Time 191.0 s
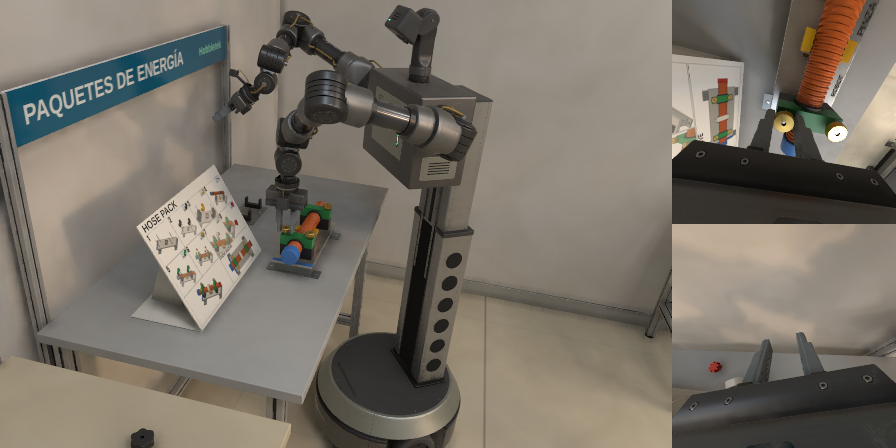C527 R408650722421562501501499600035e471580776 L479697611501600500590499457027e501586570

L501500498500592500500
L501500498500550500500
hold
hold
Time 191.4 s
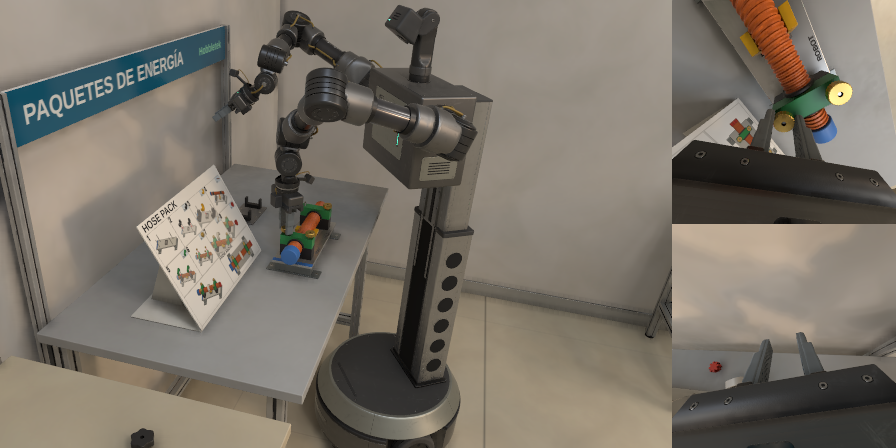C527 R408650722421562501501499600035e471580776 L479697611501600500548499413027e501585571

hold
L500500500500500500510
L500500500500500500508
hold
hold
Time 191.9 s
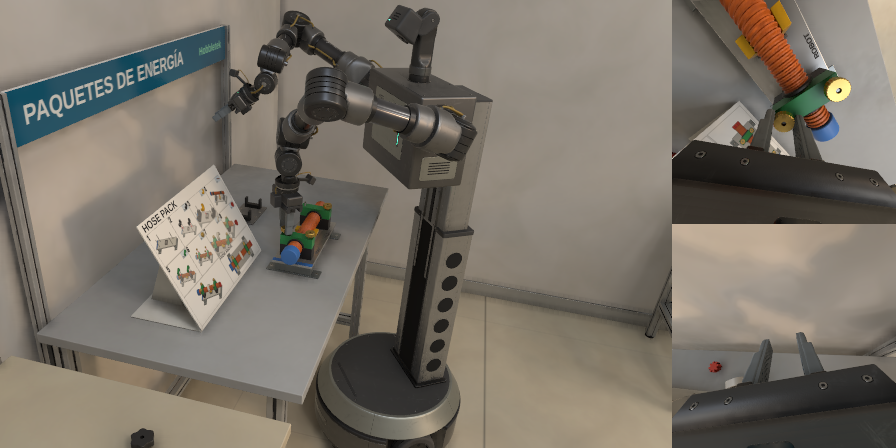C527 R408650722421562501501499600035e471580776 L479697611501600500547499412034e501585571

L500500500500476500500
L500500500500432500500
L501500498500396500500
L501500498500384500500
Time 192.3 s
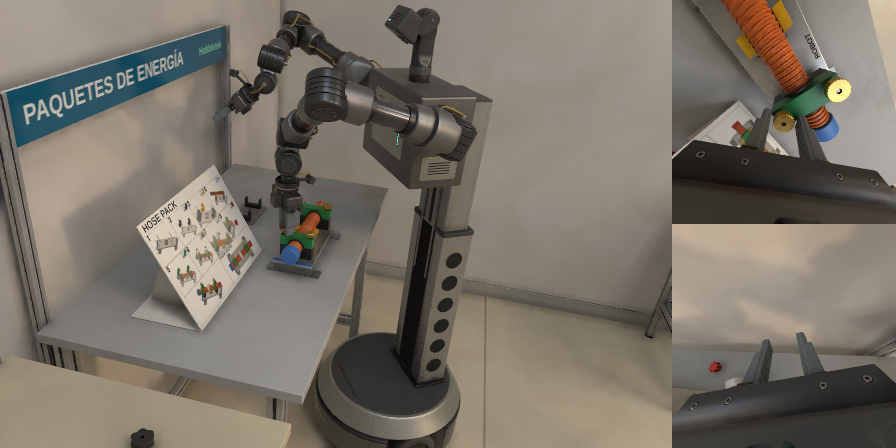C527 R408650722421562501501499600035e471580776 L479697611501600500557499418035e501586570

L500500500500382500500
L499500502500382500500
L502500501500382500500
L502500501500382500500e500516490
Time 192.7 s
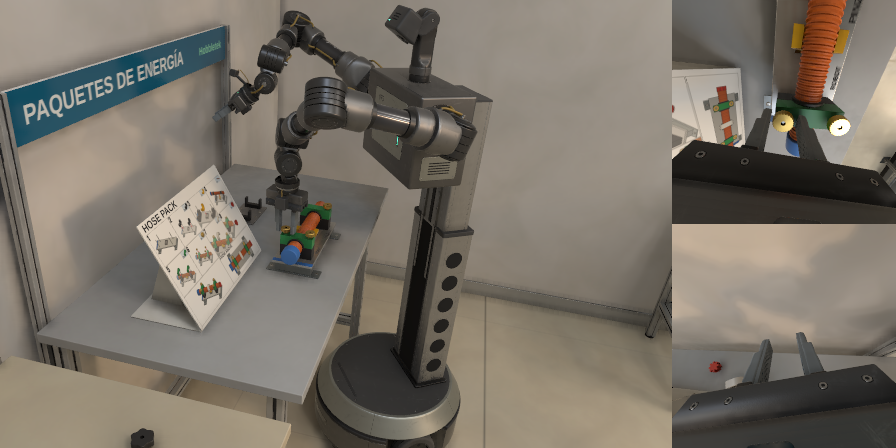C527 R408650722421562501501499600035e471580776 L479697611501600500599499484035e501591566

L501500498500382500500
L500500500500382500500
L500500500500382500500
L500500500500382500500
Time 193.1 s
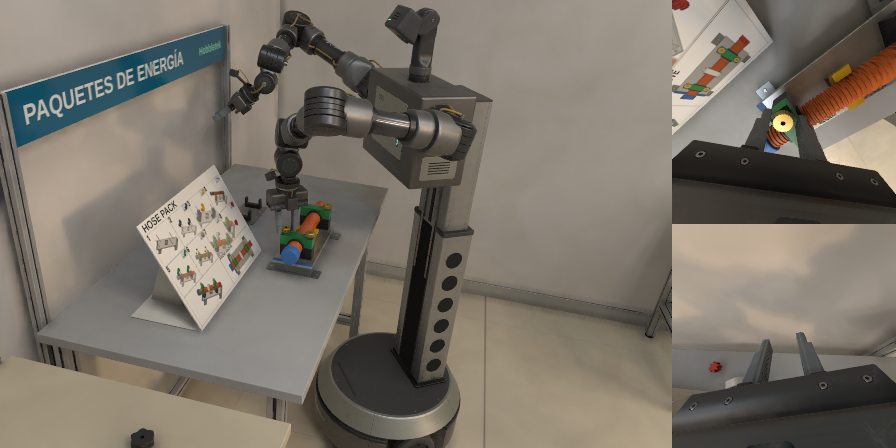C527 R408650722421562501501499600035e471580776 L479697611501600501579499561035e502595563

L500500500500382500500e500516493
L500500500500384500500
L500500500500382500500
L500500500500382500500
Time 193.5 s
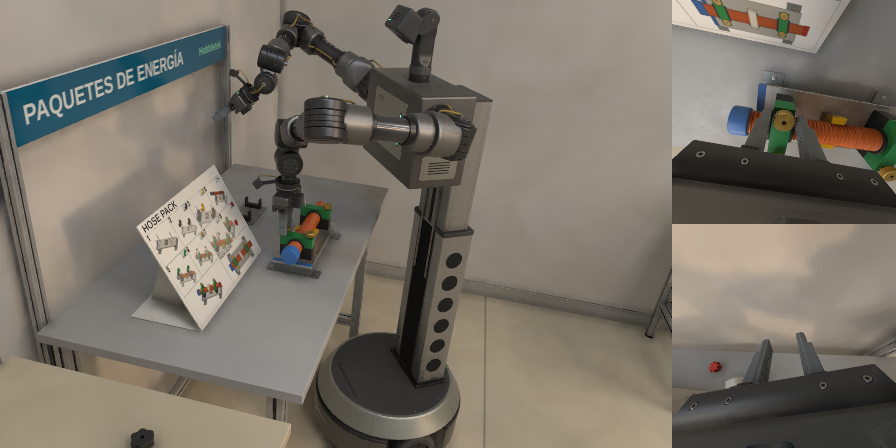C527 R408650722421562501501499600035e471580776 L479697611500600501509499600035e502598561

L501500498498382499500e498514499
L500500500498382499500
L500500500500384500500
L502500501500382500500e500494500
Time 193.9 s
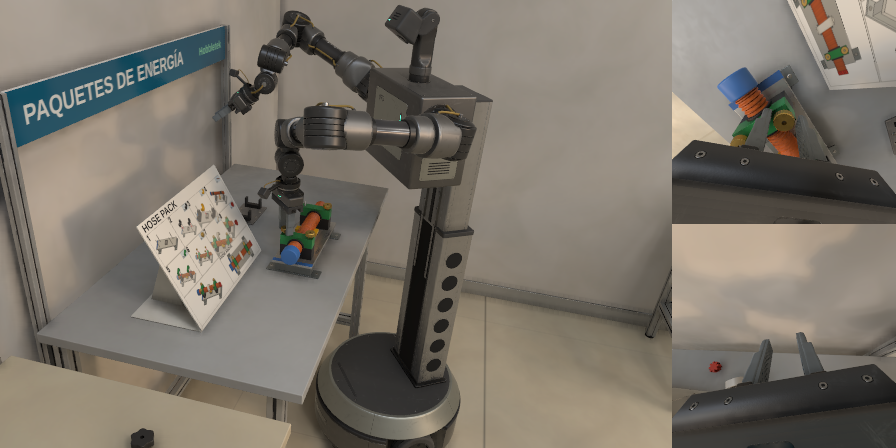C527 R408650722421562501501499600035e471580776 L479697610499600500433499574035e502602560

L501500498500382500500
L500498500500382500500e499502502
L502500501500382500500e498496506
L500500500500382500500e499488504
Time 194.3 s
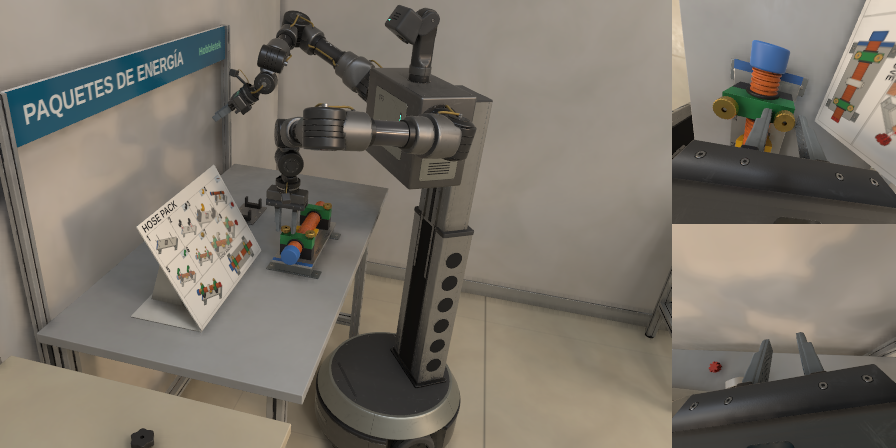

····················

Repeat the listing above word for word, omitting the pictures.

Time 191.0 s
C527 R408650722421562501501499600035e471580776 L479697611501600500590499457027e501586570

L501500498500592500500
L501500498500550500500
hold
hold
Time 191.4 s
C527 R408650722421562501501499600035e471580776 L479697611501600500548499413027e501585571

hold
L500500500500500500510
L500500500500500500508
hold
hold
Time 191.9 s
C527 R408650722421562501501499600035e471580776 L479697611501600500547499412034e501585571

L500500500500476500500
L500500500500432500500
L501500498500396500500
L501500498500384500500
Time 192.3 s
C527 R408650722421562501501499600035e471580776 L479697611501600500557499418035e501586570

L500500500500382500500
L499500502500382500500
L502500501500382500500
L502500501500382500500e500516490
Time 192.7 s
C527 R408650722421562501501499600035e471580776 L479697611501600500599499484035e501591566

L501500498500382500500
L500500500500382500500
L500500500500382500500
L500500500500382500500
Time 193.1 s
C527 R408650722421562501501499600035e471580776 L479697611501600501579499561035e502595563

L500500500500382500500e500516493
L500500500500384500500
L500500500500382500500
L500500500500382500500
Time 193.5 s
C527 R408650722421562501501499600035e471580776 L479697611500600501509499600035e502598561

L501500498498382499500e498514499
L500500500498382499500
L500500500500384500500
L502500501500382500500e500494500
Time 193.9 s
C527 R408650722421562501501499600035e471580776 L479697610499600500433499574035e502602560

L501500498500382500500
L500498500500382500500e499502502
L502500501500382500500e498496506
L500500500500382500500e499488504
Time 194.3 s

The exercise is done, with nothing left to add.